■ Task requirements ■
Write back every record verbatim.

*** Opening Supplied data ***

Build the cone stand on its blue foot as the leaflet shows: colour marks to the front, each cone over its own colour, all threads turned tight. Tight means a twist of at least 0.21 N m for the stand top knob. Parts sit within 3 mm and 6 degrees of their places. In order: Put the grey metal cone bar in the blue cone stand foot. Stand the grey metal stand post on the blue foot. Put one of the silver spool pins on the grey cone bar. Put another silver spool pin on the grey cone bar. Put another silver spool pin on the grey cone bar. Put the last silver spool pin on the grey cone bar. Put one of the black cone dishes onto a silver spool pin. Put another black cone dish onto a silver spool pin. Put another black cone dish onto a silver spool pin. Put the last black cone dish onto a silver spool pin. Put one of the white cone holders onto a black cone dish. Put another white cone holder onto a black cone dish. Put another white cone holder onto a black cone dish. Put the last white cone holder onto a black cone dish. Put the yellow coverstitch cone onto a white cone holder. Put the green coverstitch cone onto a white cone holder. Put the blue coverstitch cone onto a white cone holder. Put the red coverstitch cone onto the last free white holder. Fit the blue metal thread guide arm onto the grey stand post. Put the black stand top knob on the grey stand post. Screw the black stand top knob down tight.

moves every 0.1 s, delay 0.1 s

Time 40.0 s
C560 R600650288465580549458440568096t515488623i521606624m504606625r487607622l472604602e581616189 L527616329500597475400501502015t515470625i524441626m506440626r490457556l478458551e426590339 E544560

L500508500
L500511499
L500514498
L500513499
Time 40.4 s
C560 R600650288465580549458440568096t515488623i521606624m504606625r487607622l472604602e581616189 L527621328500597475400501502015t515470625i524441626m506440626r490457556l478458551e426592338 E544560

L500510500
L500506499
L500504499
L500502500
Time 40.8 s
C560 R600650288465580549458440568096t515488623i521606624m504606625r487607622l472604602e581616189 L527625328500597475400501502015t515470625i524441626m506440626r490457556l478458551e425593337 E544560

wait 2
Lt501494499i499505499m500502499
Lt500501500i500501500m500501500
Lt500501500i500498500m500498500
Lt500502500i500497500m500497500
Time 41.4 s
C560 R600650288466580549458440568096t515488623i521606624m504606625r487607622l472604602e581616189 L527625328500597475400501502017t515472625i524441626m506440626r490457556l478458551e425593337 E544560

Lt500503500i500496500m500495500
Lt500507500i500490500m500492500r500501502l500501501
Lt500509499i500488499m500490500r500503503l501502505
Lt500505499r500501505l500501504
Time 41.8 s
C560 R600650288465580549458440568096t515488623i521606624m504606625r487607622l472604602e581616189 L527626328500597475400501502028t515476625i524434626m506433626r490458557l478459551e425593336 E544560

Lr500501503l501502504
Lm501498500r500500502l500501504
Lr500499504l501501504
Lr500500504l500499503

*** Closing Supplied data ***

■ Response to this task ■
Build the cone stand on its blue foot as the leaflet shows: colour marks to the front, each cone over its own colour, all threads turned tight. Tight means a twist of at least 0.21 N m for the stand top knob. Parts sit within 3 mm and 6 degrees of their places. In order: Put the grey metal cone bar in the blue cone stand foot. Stand the grey metal stand post on the blue foot. Put one of the silver spool pins on the grey cone bar. Put another silver spool pin on the grey cone bar. Put another silver spool pin on the grey cone bar. Put the last silver spool pin on the grey cone bar. Put one of the black cone dishes onto a silver spool pin. Put another black cone dish onto a silver spool pin. Put another black cone dish onto a silver spool pin. Put the last black cone dish onto a silver spool pin. Put one of the white cone holders onto a black cone dish. Put another white cone holder onto a black cone dish. Put another white cone holder onto a black cone dish. Put the last white cone holder onto a black cone dish. Put the yellow coverstitch cone onto a white cone holder. Put the green coverstitch cone onto a white cone holder. Put the blue coverstitch cone onto a white cone holder. Put the red coverstitch cone onto the last free white holder. Fit the blue metal thread guide arm onto the grey stand post. Put the black stand top knob on the grey stand post. Screw the black stand top knob down tight.

moves every 0.1 s, delay 0.1 s

Time 40.0 s
C560 R600650288465580549458440568096t515488623i521606624m504606625r487607622l472604602e581616189 L527616329500597475400501502015t515470625i524441626m506440626r490457556l478458551e426590339 E544560

L500508500
L500511499
L500514498
L500513499
Time 40.4 s
C560 R600650288465580549458440568096t515488623i521606624m504606625r487607622l472604602e581616189 L527621328500597475400501502015t515470625i524441626m506440626r490457556l478458551e426592338 E544560

L500510500
L500506499
L500504499
L500502500
Time 40.8 s
C560 R600650288465580549458440568096t515488623i521606624m504606625r487607622l472604602e581616189 L527625328500597475400501502015t515470625i524441626m506440626r490457556l478458551e425593337 E544560

wait 2
Lt501494499i499505499m500502499
Lt500501500i500501500m500501500
Lt500501500i500498500m500498500
Lt500502500i500497500m500497500
Time 41.4 s
C560 R600650288466580549458440568096t515488623i521606624m504606625r487607622l472604602e581616189 L527625328500597475400501502017t515472625i524441626m506440626r490457556l478458551e425593337 E544560

Lt500503500i500496500m500495500
Lt500507500i500490500m500492500r500501502l500501501
Lt500509499i500488499m500490500r500503503l501502505
Lt500505499r500501505l500501504
Time 41.8 s
C560 R600650288465580549458440568096t515488623i521606624m504606625r487607622l472604602e581616189 L527626328500597475400501502028t515476625i524434626m506433626r490458557l478459551e425593336 E544560

Lr500501503l501502504
Lm501498500r500500502l500501504
Lr500499504l501501504
Lr500500504l500499503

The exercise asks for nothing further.